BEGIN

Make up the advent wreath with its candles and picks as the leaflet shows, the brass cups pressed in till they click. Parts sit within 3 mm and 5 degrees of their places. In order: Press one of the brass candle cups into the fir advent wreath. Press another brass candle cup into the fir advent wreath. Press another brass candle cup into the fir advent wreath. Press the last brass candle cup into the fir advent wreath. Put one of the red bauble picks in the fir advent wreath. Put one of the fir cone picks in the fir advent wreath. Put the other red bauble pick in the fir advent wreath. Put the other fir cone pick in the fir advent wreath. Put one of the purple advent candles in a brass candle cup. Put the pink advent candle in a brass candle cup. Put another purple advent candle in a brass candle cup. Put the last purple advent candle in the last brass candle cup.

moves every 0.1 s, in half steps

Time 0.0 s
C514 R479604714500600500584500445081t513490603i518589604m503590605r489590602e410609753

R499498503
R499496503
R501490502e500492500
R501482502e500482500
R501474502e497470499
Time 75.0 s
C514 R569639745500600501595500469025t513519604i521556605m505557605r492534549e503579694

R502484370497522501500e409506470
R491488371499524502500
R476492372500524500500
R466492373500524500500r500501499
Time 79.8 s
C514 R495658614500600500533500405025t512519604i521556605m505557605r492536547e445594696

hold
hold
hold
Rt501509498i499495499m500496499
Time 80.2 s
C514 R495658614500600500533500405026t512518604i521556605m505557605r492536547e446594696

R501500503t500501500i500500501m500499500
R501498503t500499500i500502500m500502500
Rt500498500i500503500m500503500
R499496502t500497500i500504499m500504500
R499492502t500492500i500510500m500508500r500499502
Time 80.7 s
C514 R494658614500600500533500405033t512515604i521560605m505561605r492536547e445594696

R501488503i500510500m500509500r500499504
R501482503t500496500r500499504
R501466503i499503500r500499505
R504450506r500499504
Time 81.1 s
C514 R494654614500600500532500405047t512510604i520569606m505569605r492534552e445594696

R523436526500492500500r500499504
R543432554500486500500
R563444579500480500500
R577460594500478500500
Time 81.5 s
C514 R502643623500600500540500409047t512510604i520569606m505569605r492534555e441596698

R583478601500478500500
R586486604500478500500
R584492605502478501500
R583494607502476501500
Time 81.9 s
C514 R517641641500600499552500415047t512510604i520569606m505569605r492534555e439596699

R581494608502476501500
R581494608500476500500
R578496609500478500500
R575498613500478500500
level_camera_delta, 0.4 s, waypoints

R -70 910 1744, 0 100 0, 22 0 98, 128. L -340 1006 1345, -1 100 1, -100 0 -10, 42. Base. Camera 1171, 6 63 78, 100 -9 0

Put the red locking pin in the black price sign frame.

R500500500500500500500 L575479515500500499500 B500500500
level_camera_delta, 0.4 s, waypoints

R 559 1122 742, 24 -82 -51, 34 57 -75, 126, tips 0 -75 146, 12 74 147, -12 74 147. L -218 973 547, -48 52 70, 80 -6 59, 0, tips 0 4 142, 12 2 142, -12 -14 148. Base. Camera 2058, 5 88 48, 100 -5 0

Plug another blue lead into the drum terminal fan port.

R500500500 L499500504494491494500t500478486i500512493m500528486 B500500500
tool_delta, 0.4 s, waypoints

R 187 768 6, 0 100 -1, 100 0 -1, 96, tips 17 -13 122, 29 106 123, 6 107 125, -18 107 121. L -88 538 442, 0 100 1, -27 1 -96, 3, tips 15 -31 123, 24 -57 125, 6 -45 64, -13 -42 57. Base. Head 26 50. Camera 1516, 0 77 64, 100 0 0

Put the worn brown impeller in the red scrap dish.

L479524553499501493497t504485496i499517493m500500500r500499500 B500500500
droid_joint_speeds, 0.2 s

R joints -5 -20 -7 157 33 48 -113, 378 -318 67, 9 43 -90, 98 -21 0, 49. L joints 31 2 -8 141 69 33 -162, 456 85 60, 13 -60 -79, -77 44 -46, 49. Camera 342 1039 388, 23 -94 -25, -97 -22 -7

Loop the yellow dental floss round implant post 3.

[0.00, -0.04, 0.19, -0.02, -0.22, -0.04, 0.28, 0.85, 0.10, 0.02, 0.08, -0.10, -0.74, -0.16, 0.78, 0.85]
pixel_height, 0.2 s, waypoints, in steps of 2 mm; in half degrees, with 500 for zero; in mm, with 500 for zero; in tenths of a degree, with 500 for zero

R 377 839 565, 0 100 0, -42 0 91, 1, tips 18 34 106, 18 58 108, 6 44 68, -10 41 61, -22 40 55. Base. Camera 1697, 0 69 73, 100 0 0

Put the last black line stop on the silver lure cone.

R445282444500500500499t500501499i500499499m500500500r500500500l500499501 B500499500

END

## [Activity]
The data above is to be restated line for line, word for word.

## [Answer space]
Make up the advent wreath with its candles and picks as the leaflet shows, the brass cups pressed in till they click. Parts sit within 3 mm and 5 degrees of their places. In order: Press one of the brass candle cups into the fir advent wreath. Press another brass candle cup into the fir advent wreath. Press another brass candle cup into the fir advent wreath. Press the last brass candle cup into the fir advent wreath. Put one of the red bauble picks in the fir advent wreath. Put one of the fir cone picks in the fir advent wreath. Put the other red bauble pick in the fir advent wreath. Put the other fir cone pick in the fir advent wreath. Put one of the purple advent candles in a brass candle cup. Put the pink advent candle in a brass candle cup. Put another purple advent candle in a brass candle cup. Put the last purple advent candle in the last brass candle cup.

moves every 0.1 s, in half steps

Time 0.0 s
C514 R479604714500600500584500445081t513490603i518589604m503590605r489590602e410609753

R499498503
R499496503
R501490502e500492500
R501482502e500482500
R501474502e497470499
Time 75.0 s
C514 R569639745500600501595500469025t513519604i521556605m505557605r492534549e503579694

R502484370497522501500e409506470
R491488371499524502500
R476492372500524500500
R466492373500524500500r500501499
Time 79.8 s
C514 R495658614500600500533500405025t512519604i521556605m505557605r492536547e445594696

hold
hold
hold
Rt501509498i499495499m500496499
Time 80.2 s
C514 R495658614500600500533500405026t512518604i521556605m505557605r492536547e446594696

R501500503t500501500i500500501m500499500
R501498503t500499500i500502500m500502500
Rt500498500i500503500m500503500
R499496502t500497500i500504499m500504500
R499492502t500492500i500510500m500508500r500499502
Time 80.7 s
C514 R494658614500600500533500405033t512515604i521560605m505561605r492536547e445594696

R501488503i500510500m500509500r500499504
R501482503t500496500r500499504
R501466503i499503500r500499505
R504450506r500499504
Time 81.1 s
C514 R494654614500600500532500405047t512510604i520569606m505569605r492534552e445594696

R523436526500492500500r500499504
R543432554500486500500
R563444579500480500500
R577460594500478500500
Time 81.5 s
C514 R502643623500600500540500409047t512510604i520569606m505569605r492534555e441596698

R583478601500478500500
R586486604500478500500
R584492605502478501500
R583494607502476501500
Time 81.9 s
C514 R517641641500600499552500415047t512510604i520569606m505569605r492534555e439596699

R581494608502476501500
R581494608500476500500
R578496609500478500500
R575498613500478500500
level_camera_delta, 0.4 s, waypoints

R -70 910 1744, 0 100 0, 22 0 98, 128. L -340 1006 1345, -1 100 1, -100 0 -10, 42. Base. Camera 1171, 6 63 78, 100 -9 0

Put the red locking pin in the black price sign frame.

R500500500500500500500 L575479515500500499500 B500500500
level_camera_delta, 0.4 s, waypoints

R 559 1122 742, 24 -82 -51, 34 57 -75, 126, tips 0 -75 146, 12 74 147, -12 74 147. L -218 973 547, -48 52 70, 80 -6 59, 0, tips 0 4 142, 12 2 142, -12 -14 148. Base. Camera 2058, 5 88 48, 100 -5 0

Plug another blue lead into the drum terminal fan port.

R500500500 L499500504494491494500t500478486i500512493m500528486 B500500500
tool_delta, 0.4 s, waypoints

R 187 768 6, 0 100 -1, 100 0 -1, 96, tips 17 -13 122, 29 106 123, 6 107 125, -18 107 121. L -88 538 442, 0 100 1, -27 1 -96, 3, tips 15 -31 123, 24 -57 125, 6 -45 64, -13 -42 57. Base. Head 26 50. Camera 1516, 0 77 64, 100 0 0

Put the worn brown impeller in the red scrap dish.

L479524553499501493497t504485496i499517493m500500500r500499500 B500500500
droid_joint_speeds, 0.2 s

R joints -5 -20 -7 157 33 48 -113, 378 -318 67, 9 43 -90, 98 -21 0, 49. L joints 31 2 -8 141 69 33 -162, 456 85 60, 13 -60 -79, -77 44 -46, 49. Camera 342 1039 388, 23 -94 -25, -97 -22 -7

Loop the yellow dental floss round implant post 3.

[0.00, -0.04, 0.19, -0.02, -0.22, -0.04, 0.28, 0.85, 0.10, 0.02, 0.08, -0.10, -0.74, -0.16, 0.78, 0.85]
pixel_height, 0.2 s, waypoints, in steps of 2 mm; in half degrees, with 500 for zero; in mm, with 500 for zero; in tenths of a degree, with 500 for zero

R 377 839 565, 0 100 0, -42 0 91, 1, tips 18 34 106, 18 58 108, 6 44 68, -10 41 61, -22 40 55. Base. Camera 1697, 0 69 73, 100 0 0

Put the last black line stop on the silver lure cone.

R445282444500500500499t500501499i500499499m500500500r500500500l500499501 B500499500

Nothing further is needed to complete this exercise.